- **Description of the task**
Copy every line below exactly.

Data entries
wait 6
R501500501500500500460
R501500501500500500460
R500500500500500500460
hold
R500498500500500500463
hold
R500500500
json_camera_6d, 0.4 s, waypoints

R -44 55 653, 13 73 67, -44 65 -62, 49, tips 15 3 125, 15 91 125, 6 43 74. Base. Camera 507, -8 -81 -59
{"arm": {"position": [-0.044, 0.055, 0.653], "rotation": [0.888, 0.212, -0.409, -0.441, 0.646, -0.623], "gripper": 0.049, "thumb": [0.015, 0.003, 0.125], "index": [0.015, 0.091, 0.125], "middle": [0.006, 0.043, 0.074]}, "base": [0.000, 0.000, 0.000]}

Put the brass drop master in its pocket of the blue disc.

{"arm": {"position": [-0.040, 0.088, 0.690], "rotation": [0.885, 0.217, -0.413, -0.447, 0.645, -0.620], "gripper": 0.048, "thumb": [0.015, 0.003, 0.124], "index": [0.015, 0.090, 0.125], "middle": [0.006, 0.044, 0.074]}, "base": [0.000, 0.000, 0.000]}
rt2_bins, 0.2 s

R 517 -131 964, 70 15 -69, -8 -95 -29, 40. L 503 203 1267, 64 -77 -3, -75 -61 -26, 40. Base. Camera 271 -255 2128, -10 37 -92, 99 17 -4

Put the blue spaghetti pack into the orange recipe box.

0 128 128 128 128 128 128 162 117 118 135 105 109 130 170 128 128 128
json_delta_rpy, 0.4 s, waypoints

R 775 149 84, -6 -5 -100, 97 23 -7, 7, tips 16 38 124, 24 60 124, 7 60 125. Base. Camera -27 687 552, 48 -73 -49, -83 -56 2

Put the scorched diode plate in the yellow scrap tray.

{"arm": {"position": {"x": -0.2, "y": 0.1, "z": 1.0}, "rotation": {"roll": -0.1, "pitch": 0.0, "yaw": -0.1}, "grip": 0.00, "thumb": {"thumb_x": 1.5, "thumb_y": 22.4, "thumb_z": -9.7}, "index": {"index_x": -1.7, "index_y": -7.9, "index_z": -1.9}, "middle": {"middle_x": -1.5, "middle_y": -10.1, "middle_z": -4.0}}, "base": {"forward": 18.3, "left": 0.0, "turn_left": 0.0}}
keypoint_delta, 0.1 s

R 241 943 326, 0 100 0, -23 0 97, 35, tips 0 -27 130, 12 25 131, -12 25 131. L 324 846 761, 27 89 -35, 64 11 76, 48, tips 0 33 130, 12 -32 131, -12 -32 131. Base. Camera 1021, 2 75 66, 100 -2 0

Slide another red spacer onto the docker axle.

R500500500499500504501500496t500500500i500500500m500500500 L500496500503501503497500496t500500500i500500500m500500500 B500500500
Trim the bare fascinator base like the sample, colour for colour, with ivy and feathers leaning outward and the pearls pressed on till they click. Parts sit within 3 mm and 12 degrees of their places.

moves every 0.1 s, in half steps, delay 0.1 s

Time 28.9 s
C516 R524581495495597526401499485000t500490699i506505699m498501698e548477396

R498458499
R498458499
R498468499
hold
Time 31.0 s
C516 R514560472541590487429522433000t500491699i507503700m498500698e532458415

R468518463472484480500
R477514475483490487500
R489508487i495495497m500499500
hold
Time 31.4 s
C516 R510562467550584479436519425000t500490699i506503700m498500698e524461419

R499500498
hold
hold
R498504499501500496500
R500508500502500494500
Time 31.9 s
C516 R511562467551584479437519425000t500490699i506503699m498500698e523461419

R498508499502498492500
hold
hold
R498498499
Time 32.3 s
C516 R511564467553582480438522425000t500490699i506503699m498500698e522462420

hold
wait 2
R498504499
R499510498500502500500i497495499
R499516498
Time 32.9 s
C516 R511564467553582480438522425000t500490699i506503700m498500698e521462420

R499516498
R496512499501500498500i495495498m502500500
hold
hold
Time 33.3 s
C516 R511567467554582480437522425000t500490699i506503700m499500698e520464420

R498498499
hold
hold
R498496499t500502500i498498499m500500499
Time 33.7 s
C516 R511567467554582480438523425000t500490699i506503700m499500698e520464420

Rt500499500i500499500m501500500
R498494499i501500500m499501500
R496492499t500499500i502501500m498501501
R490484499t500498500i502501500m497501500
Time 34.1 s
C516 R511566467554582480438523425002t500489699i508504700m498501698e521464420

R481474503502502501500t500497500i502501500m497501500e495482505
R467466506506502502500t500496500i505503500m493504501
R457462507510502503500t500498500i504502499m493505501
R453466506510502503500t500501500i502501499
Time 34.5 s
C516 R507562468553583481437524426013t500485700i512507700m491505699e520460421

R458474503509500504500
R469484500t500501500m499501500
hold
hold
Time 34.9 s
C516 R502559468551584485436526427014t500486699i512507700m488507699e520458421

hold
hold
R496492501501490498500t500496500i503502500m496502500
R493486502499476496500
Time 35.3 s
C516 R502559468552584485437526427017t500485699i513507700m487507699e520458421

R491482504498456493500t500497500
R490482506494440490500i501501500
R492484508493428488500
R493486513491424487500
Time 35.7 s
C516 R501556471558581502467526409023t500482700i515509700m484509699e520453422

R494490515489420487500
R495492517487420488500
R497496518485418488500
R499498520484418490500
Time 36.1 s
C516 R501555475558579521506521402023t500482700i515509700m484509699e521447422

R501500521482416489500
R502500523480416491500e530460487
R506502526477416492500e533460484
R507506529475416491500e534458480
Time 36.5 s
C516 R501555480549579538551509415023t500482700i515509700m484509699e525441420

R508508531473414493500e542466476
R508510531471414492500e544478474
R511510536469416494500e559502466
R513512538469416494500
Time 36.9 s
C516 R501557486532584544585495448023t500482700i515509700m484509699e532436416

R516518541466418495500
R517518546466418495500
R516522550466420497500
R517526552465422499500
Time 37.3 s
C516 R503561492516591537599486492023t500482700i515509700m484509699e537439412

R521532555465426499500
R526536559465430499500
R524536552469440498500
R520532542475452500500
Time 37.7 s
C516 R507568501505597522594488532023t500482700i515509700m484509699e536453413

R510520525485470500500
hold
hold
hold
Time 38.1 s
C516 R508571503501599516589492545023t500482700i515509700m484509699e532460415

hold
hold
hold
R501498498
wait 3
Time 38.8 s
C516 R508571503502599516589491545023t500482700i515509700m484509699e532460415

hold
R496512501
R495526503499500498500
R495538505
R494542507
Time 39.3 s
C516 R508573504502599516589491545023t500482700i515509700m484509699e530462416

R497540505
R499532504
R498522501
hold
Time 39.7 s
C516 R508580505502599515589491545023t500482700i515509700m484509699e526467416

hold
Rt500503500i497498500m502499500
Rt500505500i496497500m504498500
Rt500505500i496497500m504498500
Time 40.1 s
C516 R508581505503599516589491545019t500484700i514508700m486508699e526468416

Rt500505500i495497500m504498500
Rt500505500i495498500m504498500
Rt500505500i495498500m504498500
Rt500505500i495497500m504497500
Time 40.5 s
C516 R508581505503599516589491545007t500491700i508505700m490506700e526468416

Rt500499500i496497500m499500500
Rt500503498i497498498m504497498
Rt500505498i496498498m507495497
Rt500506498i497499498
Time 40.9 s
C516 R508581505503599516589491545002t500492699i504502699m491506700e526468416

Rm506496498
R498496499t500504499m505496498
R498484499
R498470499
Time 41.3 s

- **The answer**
wait 6
R501500501500500500460
R501500501500500500460
R500500500500500500460
hold
R500498500500500500463
hold
R500500500
json_camera_6d, 0.4 s, waypoints

R -44 55 653, 13 73 67, -44 65 -62, 49, tips 15 3 125, 15 91 125, 6 43 74. Base. Camera 507, -8 -81 -59
{"arm": {"position": [-0.044, 0.055, 0.653], "rotation": [0.888, 0.212, -0.409, -0.441, 0.646, -0.623], "gripper": 0.049, "thumb": [0.015, 0.003, 0.125], "index": [0.015, 0.091, 0.125], "middle": [0.006, 0.043, 0.074]}, "base": [0.000, 0.000, 0.000]}

Put the brass drop master in its pocket of the blue disc.

{"arm": {"position": [-0.040, 0.088, 0.690], "rotation": [0.885, 0.217, -0.413, -0.447, 0.645, -0.620], "gripper": 0.048, "thumb": [0.015, 0.003, 0.124], "index": [0.015, 0.090, 0.125], "middle": [0.006, 0.044, 0.074]}, "base": [0.000, 0.000, 0.000]}
rt2_bins, 0.2 s

R 517 -131 964, 70 15 -69, -8 -95 -29, 40. L 503 203 1267, 64 -77 -3, -75 -61 -26, 40. Base. Camera 271 -255 2128, -10 37 -92, 99 17 -4

Put the blue spaghetti pack into the orange recipe box.

0 128 128 128 128 128 128 162 117 118 135 105 109 130 170 128 128 128
json_delta_rpy, 0.4 s, waypoints

R 775 149 84, -6 -5 -100, 97 23 -7, 7, tips 16 38 124, 24 60 124, 7 60 125. Base. Camera -27 687 552, 48 -73 -49, -83 -56 2

Put the scorched diode plate in the yellow scrap tray.

{"arm": {"position": {"x": -0.2, "y": 0.1, "z": 1.0}, "rotation": {"roll": -0.1, "pitch": 0.0, "yaw": -0.1}, "grip": 0.00, "thumb": {"thumb_x": 1.5, "thumb_y": 22.4, "thumb_z": -9.7}, "index": {"index_x": -1.7, "index_y": -7.9, "index_z": -1.9}, "middle": {"middle_x": -1.5, "middle_y": -10.1, "middle_z": -4.0}}, "base": {"forward": 18.3, "left": 0.0, "turn_left": 0.0}}
keypoint_delta, 0.1 s

R 241 943 326, 0 100 0, -23 0 97, 35, tips 0 -27 130, 12 25 131, -12 25 131. L 324 846 761, 27 89 -35, 64 11 76, 48, tips 0 33 130, 12 -32 131, -12 -32 131. Base. Camera 1021, 2 75 66, 100 -2 0

Slide another red spacer onto the docker axle.

R500500500499500504501500496t500500500i500500500m500500500 L500496500503501503497500496t500500500i500500500m500500500 B500500500
Trim the bare fascinator base like the sample, colour for colour, with ivy and feathers leaning outward and the pearls pressed on till they click. Parts sit within 3 mm and 12 degrees of their places.

moves every 0.1 s, in half steps, delay 0.1 s

Time 28.9 s
C516 R524581495495597526401499485000t500490699i506505699m498501698e548477396

R498458499
R498458499
R498468499
hold
Time 31.0 s
C516 R514560472541590487429522433000t500491699i507503700m498500698e532458415

R468518463472484480500
R477514475483490487500
R489508487i495495497m500499500
hold
Time 31.4 s
C516 R510562467550584479436519425000t500490699i506503700m498500698e524461419

R499500498
hold
hold
R498504499501500496500
R500508500502500494500
Time 31.9 s
C516 R511562467551584479437519425000t500490699i506503699m498500698e523461419

R498508499502498492500
hold
hold
R498498499
Time 32.3 s
C516 R511564467553582480438522425000t500490699i506503699m498500698e522462420

hold
wait 2
R498504499
R499510498500502500500i497495499
R499516498
Time 32.9 s
C516 R511564467553582480438522425000t500490699i506503700m498500698e521462420

R499516498
R496512499501500498500i495495498m502500500
hold
hold
Time 33.3 s
C516 R511567467554582480437522425000t500490699i506503700m499500698e520464420

R498498499
hold
hold
R498496499t500502500i498498499m500500499
Time 33.7 s
C516 R511567467554582480438523425000t500490699i506503700m499500698e520464420

Rt500499500i500499500m501500500
R498494499i501500500m499501500
R496492499t500499500i502501500m498501501
R490484499t500498500i502501500m497501500
Time 34.1 s
C516 R511566467554582480438523425002t500489699i508504700m498501698e521464420

R481474503502502501500t500497500i502501500m497501500e495482505
R467466506506502502500t500496500i505503500m493504501
R457462507510502503500t500498500i504502499m493505501
R453466506510502503500t500501500i502501499
Time 34.5 s
C516 R507562468553583481437524426013t500485700i512507700m491505699e520460421

R458474503509500504500
R469484500t500501500m499501500
hold
hold
Time 34.9 s
C516 R502559468551584485436526427014t500486699i512507700m488507699e520458421

hold
hold
R496492501501490498500t500496500i503502500m496502500
R493486502499476496500
Time 35.3 s
C516 R502559468552584485437526427017t500485699i513507700m487507699e520458421

R491482504498456493500t500497500
R490482506494440490500i501501500
R492484508493428488500
R493486513491424487500
Time 35.7 s
C516 R501556471558581502467526409023t500482700i515509700m484509699e520453422

R494490515489420487500
R495492517487420488500
R497496518485418488500
R499498520484418490500
Time 36.1 s
C516 R501555475558579521506521402023t500482700i515509700m484509699e521447422

R501500521482416489500
R502500523480416491500e530460487
R506502526477416492500e533460484
R507506529475416491500e534458480
Time 36.5 s
C516 R501555480549579538551509415023t500482700i515509700m484509699e525441420

R508508531473414493500e542466476
R508510531471414492500e544478474
R511510536469416494500e559502466
R513512538469416494500
Time 36.9 s
C516 R501557486532584544585495448023t500482700i515509700m484509699e532436416

R516518541466418495500
R517518546466418495500
R516522550466420497500
R517526552465422499500
Time 37.3 s
C516 R503561492516591537599486492023t500482700i515509700m484509699e537439412

R521532555465426499500
R526536559465430499500
R524536552469440498500
R520532542475452500500
Time 37.7 s
C516 R507568501505597522594488532023t500482700i515509700m484509699e536453413

R510520525485470500500
hold
hold
hold
Time 38.1 s
C516 R508571503501599516589492545023t500482700i515509700m484509699e532460415

hold
hold
hold
R501498498
wait 3
Time 38.8 s
C516 R508571503502599516589491545023t500482700i515509700m484509699e532460415

hold
R496512501
R495526503499500498500
R495538505
R494542507
Time 39.3 s
C516 R508573504502599516589491545023t500482700i515509700m484509699e530462416

R497540505
R499532504
R498522501
hold
Time 39.7 s
C516 R508580505502599515589491545023t500482700i515509700m484509699e526467416

hold
Rt500503500i497498500m502499500
Rt500505500i496497500m504498500
Rt500505500i496497500m504498500
Time 40.1 s
C516 R508581505503599516589491545019t500484700i514508700m486508699e526468416

Rt500505500i495497500m504498500
Rt500505500i495498500m504498500
Rt500505500i495498500m504498500
Rt500505500i495497500m504497500
Time 40.5 s
C516 R508581505503599516589491545007t500491700i508505700m490506700e526468416

Rt500499500i496497500m499500500
Rt500503498i497498498m504497498
Rt500505498i496498498m507495497
Rt500506498i497499498
Time 40.9 s
C516 R508581505503599516589491545002t500492699i504502699m491506700e526468416

Rm506496498
R498496499t500504499m505496498
R498484499
R498470499
Time 41.3 s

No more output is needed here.